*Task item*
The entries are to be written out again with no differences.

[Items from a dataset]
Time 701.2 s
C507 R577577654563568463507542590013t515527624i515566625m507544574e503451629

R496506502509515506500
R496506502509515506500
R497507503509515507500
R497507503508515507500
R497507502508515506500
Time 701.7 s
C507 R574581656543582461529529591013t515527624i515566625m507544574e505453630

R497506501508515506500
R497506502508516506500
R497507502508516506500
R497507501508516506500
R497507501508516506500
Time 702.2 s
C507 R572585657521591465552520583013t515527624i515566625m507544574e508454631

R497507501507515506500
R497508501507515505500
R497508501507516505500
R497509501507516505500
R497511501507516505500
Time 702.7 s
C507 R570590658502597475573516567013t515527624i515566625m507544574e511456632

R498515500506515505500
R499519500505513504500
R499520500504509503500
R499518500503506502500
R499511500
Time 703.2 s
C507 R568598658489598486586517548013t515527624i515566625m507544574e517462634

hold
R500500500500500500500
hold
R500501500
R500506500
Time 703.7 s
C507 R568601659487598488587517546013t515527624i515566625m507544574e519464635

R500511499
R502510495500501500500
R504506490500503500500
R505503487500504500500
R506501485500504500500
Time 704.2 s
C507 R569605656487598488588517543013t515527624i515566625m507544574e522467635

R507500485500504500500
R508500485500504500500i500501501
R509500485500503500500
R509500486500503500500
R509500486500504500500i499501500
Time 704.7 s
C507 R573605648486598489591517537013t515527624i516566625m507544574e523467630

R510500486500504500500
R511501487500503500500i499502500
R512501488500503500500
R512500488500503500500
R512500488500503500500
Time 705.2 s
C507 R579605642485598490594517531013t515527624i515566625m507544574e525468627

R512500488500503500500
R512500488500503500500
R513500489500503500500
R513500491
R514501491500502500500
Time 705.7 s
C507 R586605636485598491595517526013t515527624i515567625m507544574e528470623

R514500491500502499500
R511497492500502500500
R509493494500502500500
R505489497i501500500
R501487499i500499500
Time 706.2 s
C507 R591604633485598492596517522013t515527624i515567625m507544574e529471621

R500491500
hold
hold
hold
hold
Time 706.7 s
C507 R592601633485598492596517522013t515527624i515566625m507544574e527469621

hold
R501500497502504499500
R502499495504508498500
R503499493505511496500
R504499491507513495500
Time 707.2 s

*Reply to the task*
Time 701.2 s
C507 R577577654563568463507542590013t515527624i515566625m507544574e503451629

R496506502509515506500
R496506502509515506500
R497507503509515507500
R497507503508515507500
R497507502508515506500
Time 701.7 s
C507 R574581656543582461529529591013t515527624i515566625m507544574e505453630

R497506501508515506500
R497506502508516506500
R497507502508516506500
R497507501508516506500
R497507501508516506500
Time 702.2 s
C507 R572585657521591465552520583013t515527624i515566625m507544574e508454631

R497507501507515506500
R497508501507515505500
R497508501507516505500
R497509501507516505500
R497511501507516505500
Time 702.7 s
C507 R570590658502597475573516567013t515527624i515566625m507544574e511456632

R498515500506515505500
R499519500505513504500
R499520500504509503500
R499518500503506502500
R499511500
Time 703.2 s
C507 R568598658489598486586517548013t515527624i515566625m507544574e517462634

hold
R500500500500500500500
hold
R500501500
R500506500
Time 703.7 s
C507 R568601659487598488587517546013t515527624i515566625m507544574e519464635

R500511499
R502510495500501500500
R504506490500503500500
R505503487500504500500
R506501485500504500500
Time 704.2 s
C507 R569605656487598488588517543013t515527624i515566625m507544574e522467635

R507500485500504500500
R508500485500504500500i500501501
R509500485500503500500
R509500486500503500500
R509500486500504500500i499501500
Time 704.7 s
C507 R573605648486598489591517537013t515527624i516566625m507544574e523467630

R510500486500504500500
R511501487500503500500i499502500
R512501488500503500500
R512500488500503500500
R512500488500503500500
Time 705.2 s
C507 R579605642485598490594517531013t515527624i515566625m507544574e525468627

R512500488500503500500
R512500488500503500500
R513500489500503500500
R513500491
R514501491500502500500
Time 705.7 s
C507 R586605636485598491595517526013t515527624i515567625m507544574e528470623

R514500491500502499500
R511497492500502500500
R509493494500502500500
R505489497i501500500
R501487499i500499500
Time 706.2 s
C507 R591604633485598492596517522013t515527624i515567625m507544574e529471621

R500491500
hold
hold
hold
hold
Time 706.7 s
C507 R592601633485598492596517522013t515527624i515566625m507544574e527469621

hold
R501500497502504499500
R502499495504508498500
R503499493505511496500
R504499491507513495500
Time 707.2 s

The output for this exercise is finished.